A evolução não ocorreu de forma uniforme pelo país. Entre 2019 e 2025, o total de exames de glaucoma no Brasil subiu de 1,37 milhão para 2,26 milhões (alto de 65%). O Sudeste teve aumento de 115%, enquanto o Nordeste registrou apenas 36%.

A distribuição regional dos procedimentos é desigual. Pernambuco apresenta 7.000 exames por 100 mil habitantes, contra apenas 265 exames por 100 mil no Distrito Federal. Especialistas destacam a necessidade de ampliar acesso e diagnóstico precoce.

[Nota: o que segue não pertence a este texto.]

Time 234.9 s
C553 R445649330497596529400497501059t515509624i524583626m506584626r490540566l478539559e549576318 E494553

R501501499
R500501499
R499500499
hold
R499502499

Fatores de risco e prevenção indicam que, após os 40 anos, exames para glaucoma devem fazer parte da rotina. Histórico familiar, idade avançada, pressão intraocular alta, miopia alta e uso prolongado de corticoides elevam o risco.

A ascendência africana também eleva a vulnerabilidade. Em população negra, o glaucoma primário de ângulo aberto costuma ocorrer mais cedo e progredir mais rápido, exigindo monitoramento periódico mais rigoroso.

Especialistas ressaltam que o diagnóstico precoce aumenta as chances de preservar a visão. Avaliar pressão ocular e fundo de olho é essencial para direcionar o tratamento adequado e o acompanhamento contínuo.